We conducted this study in Cook and McHenry Counties, Illinois, within the Chicago metropolitan area, a landscape characterized as 45% developed, 12% forested and open, 31% agricultural, 10% vacant or wetland, and 2% water (11) (Figure). Our experiment was conducted throughout 6 study sites associated with 6 forest preserves, 3 each in Cook and McHenry Counties. In September and October 2012, we sampled sixty-three 200-m² quadrats across the 6 study sites. We sampled 8–16 quadrats per study site; the number of quadrats per site were related to the amount of forested habitat within each site (12). All fecal deposits were collected individually for analysis from each latrine within sampling quadrats (13). In contrast to previous studies (5,6), latrine substrates were not sterilized with a propane torch, nor were all latrines located and removed from the treatment sites. Similar to previous studies (5,6), we distributed anthelmintic baits monthly at 1.5 baits/hectare at each of the 3 randomly selected treatment sites for the duration (12 months) of the study. Baits were similar to oral rabies vaccine baits and consisted of a hollow fishmeal polymer food attractant (15 g, 33 mm × 32 mm × 21 mm) in which we placed 180 mg (base) of pyrantel pamoate mixed with marshmallow creme, which was sealed within the hollow chamber with paraffin wax. We distributed baits by hand along transects through forested portions of each site to achieve a relatively even distribution of 1.5/hectare. After 1 year of monthly bait distribution, we repeated latrine sampling in September and October 2013, using an equal sampling effort (sixty-three 200-m² quadrats) during surveys before and after treatment. All fecal samples were stored at –20°C until they were examined for B. procyonis eggs. We used centrifugal fecal flotation in Sheather sugar solution and microscopic examination to evaluate all samples for eggs (3). Each fecal sample was determined to be positive or negative, and prevalence (proportion positive) was determined for each year, site, and treatment type. We evaluated differences in prevalence by year, site, and treatment type using χ² analysis with a Fisher exact test. The Wheaton College Institutional Animal Care and Use committee approved this study.

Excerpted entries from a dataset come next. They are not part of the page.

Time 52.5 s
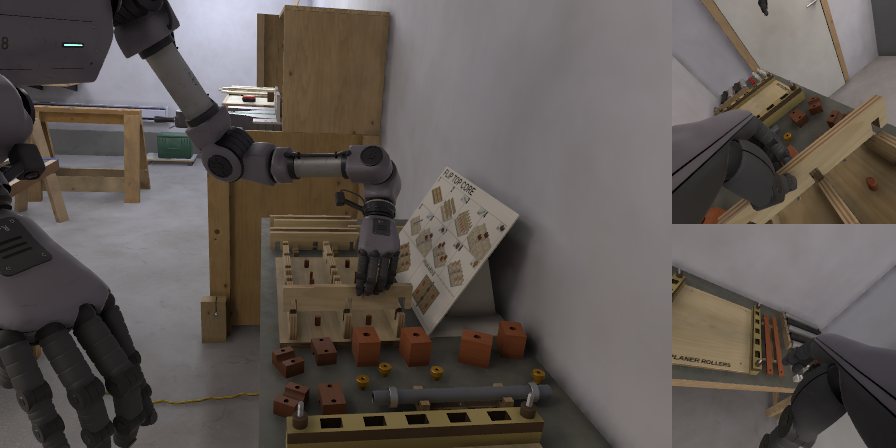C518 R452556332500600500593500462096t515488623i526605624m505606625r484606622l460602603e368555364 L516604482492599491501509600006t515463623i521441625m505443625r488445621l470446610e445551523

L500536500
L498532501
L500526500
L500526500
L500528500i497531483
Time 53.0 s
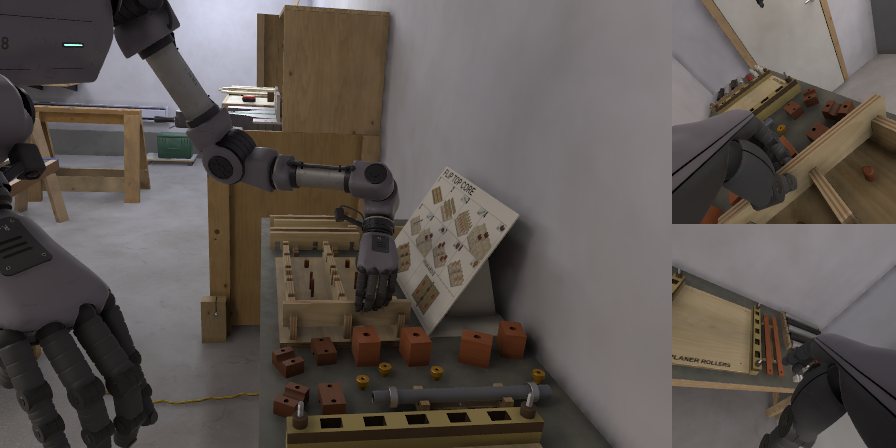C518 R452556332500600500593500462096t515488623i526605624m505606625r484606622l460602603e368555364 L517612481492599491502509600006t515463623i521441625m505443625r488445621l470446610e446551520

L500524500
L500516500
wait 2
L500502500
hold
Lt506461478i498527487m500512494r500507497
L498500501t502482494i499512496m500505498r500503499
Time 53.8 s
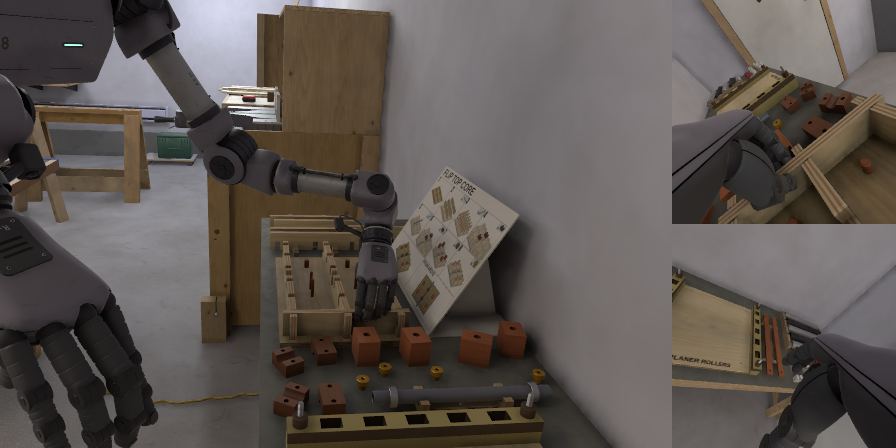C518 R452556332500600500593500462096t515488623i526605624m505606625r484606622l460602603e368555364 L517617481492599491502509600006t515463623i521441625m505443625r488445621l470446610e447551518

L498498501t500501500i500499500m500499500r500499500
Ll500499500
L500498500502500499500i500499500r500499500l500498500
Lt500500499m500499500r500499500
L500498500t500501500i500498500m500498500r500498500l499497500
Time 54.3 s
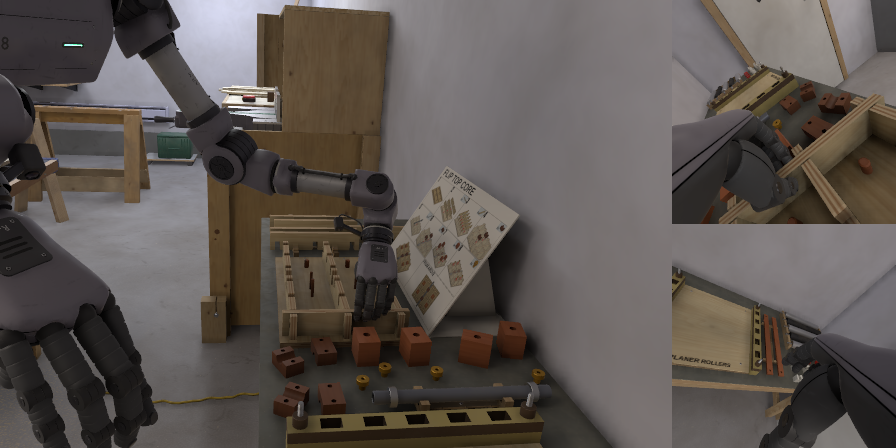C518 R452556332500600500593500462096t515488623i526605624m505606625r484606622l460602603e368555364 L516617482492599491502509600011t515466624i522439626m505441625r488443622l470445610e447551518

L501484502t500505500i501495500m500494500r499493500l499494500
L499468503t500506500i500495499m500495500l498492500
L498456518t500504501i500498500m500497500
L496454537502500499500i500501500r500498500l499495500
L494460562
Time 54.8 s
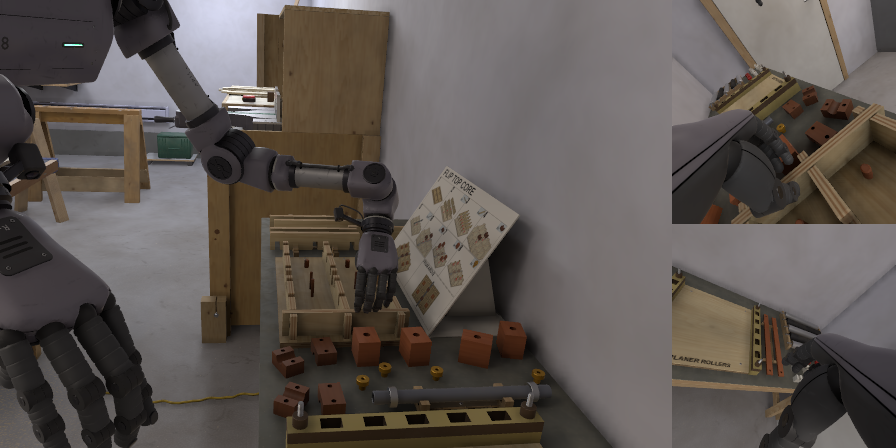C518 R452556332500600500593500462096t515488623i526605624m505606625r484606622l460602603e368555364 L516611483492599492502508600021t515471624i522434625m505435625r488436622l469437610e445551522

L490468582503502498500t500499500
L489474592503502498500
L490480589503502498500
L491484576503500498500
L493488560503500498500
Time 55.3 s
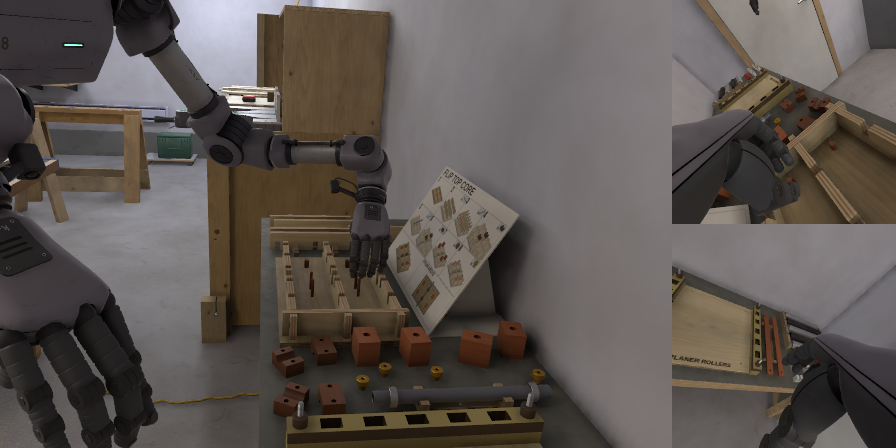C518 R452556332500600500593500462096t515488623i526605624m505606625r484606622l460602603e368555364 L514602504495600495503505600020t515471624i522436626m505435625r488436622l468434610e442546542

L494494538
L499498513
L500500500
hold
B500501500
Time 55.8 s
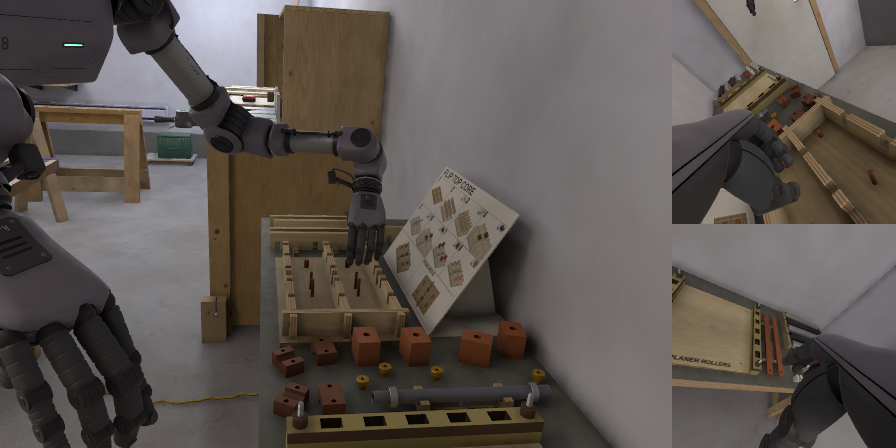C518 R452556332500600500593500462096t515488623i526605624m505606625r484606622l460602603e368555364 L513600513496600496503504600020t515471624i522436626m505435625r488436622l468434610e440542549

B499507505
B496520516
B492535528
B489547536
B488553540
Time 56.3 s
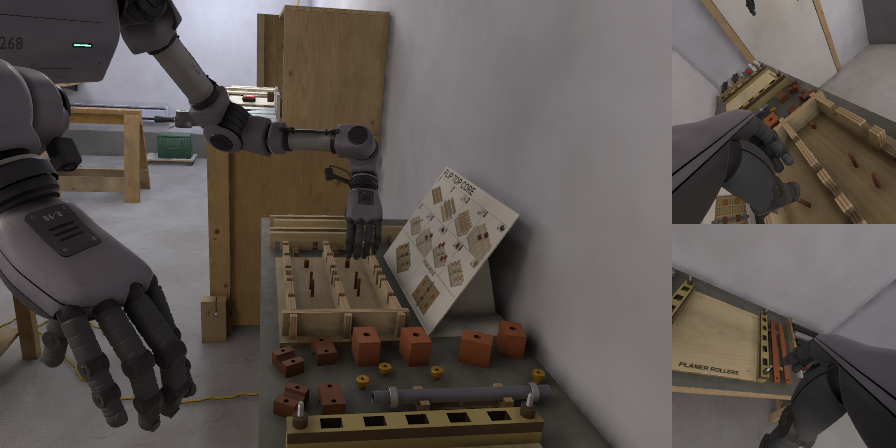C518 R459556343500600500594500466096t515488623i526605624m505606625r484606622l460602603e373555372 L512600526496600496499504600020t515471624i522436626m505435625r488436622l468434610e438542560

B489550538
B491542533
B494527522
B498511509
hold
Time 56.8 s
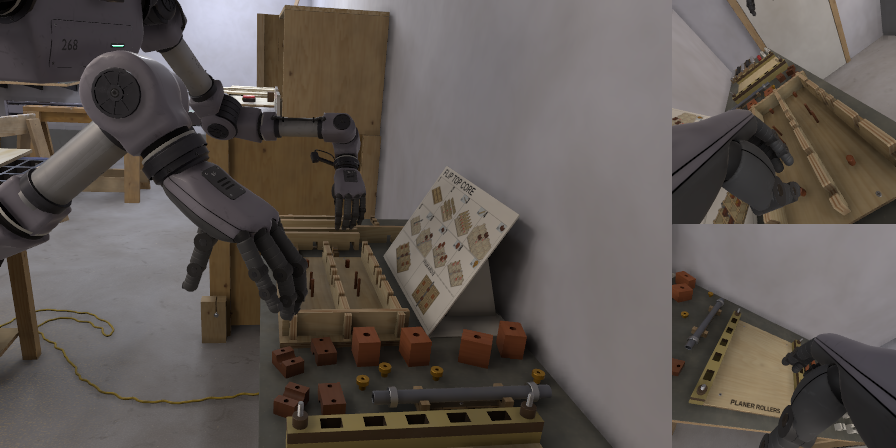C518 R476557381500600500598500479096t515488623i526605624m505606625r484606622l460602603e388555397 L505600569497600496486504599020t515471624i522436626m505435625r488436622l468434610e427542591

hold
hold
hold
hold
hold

We sampled 63 latrines (2.5 × 10⁻⁵/m²) in 2012, and 59 latrines (2.0 × 10⁻⁵/m²) in 2013. Latrine density did not differ between sampling years (F = 0.124, df = 1, p = 0.725). Pretreatment (2012) sampling of latrines resulted in 209 fecal samples, and a prevalence of 13% ± 4.56% across sites. The prevalence of B. procyonis roundworms did not differ between treatment (14% ± 6.91%) and control (12% ± 6.02%) sites before placement of anthelmintic baits (χ² = 0.368, d.f. = 1, p = 0.544) (Table). Posttreatment sampling of latrines resulted in 124 fecal samples, and a prevalence of 11% ± 5.28% across sites. Prevalence across sites did not differ between years (χ² = 0.44, d.f. = 1, p = 0.602) (Table); however, prevalence differed significantly between treatment (3% ± 3.94%) and control (21% ±1 1.07%) sites after treatment (χ² = 11.28, d.f. = 1, p<0.001) (Table).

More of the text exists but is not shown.